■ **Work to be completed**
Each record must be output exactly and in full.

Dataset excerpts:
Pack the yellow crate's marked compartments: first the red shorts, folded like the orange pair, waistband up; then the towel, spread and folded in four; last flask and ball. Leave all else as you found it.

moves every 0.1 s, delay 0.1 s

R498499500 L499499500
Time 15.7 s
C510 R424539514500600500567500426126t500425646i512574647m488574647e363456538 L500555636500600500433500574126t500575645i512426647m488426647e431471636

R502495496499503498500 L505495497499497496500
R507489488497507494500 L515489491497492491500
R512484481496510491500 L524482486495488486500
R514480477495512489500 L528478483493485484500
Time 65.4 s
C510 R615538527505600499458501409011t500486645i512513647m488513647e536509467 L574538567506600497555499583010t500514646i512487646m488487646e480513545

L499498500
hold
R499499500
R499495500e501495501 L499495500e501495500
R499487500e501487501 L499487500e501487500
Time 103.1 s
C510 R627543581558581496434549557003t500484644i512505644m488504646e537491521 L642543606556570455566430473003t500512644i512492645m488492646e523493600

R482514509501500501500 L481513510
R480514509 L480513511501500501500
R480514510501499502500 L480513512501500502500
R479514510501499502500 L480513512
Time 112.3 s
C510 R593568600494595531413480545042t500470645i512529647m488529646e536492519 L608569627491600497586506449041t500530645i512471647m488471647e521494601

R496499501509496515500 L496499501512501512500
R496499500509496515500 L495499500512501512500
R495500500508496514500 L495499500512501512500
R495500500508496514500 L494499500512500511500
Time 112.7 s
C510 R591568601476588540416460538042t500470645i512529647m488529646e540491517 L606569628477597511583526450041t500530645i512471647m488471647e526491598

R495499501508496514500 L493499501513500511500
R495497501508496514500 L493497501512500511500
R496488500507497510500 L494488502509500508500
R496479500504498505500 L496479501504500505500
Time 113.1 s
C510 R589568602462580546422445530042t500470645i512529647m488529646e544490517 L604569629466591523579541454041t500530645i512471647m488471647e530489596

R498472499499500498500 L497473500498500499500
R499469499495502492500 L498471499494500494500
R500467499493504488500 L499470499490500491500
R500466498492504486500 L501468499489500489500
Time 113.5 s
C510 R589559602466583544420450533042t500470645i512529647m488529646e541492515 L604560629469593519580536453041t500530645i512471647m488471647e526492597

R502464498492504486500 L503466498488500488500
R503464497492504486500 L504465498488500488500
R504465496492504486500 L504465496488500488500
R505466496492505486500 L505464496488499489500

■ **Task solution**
Pack the yellow crate's marked compartments: first the red shorts, folded like the orange pair, waistband up; then the towel, spread and folded in four; last flask and ball. Leave all else as you found it.

moves every 0.1 s, delay 0.1 s

R498499500 L499499500
Time 15.7 s
C510 R424539514500600500567500426126t500425646i512574647m488574647e363456538 L500555636500600500433500574126t500575645i512426647m488426647e431471636

R502495496499503498500 L505495497499497496500
R507489488497507494500 L515489491497492491500
R512484481496510491500 L524482486495488486500
R514480477495512489500 L528478483493485484500
Time 65.4 s
C510 R615538527505600499458501409011t500486645i512513647m488513647e536509467 L574538567506600497555499583010t500514646i512487646m488487646e480513545

L499498500
hold
R499499500
R499495500e501495501 L499495500e501495500
R499487500e501487501 L499487500e501487500
Time 103.1 s
C510 R627543581558581496434549557003t500484644i512505644m488504646e537491521 L642543606556570455566430473003t500512644i512492645m488492646e523493600

R482514509501500501500 L481513510
R480514509 L480513511501500501500
R480514510501499502500 L480513512501500502500
R479514510501499502500 L480513512
Time 112.3 s
C510 R593568600494595531413480545042t500470645i512529647m488529646e536492519 L608569627491600497586506449041t500530645i512471647m488471647e521494601

R496499501509496515500 L496499501512501512500
R496499500509496515500 L495499500512501512500
R495500500508496514500 L495499500512501512500
R495500500508496514500 L494499500512500511500
Time 112.7 s
C510 R591568601476588540416460538042t500470645i512529647m488529646e540491517 L606569628477597511583526450041t500530645i512471647m488471647e526491598

R495499501508496514500 L493499501513500511500
R495497501508496514500 L493497501512500511500
R496488500507497510500 L494488502509500508500
R496479500504498505500 L496479501504500505500
Time 113.1 s
C510 R589568602462580546422445530042t500470645i512529647m488529646e544490517 L604569629466591523579541454041t500530645i512471647m488471647e530489596

R498472499499500498500 L497473500498500499500
R499469499495502492500 L498471499494500494500
R500467499493504488500 L499470499490500491500
R500466498492504486500 L501468499489500489500
Time 113.5 s
C510 R589559602466583544420450533042t500470645i512529647m488529646e541492515 L604560629469593519580536453041t500530645i512471647m488471647e526492597

R502464498492504486500 L503466498488500488500
R503464497492504486500 L504465498488500488500
R504465496492504486500 L504465496488500488500
R505466496492505486500 L505464496488499489500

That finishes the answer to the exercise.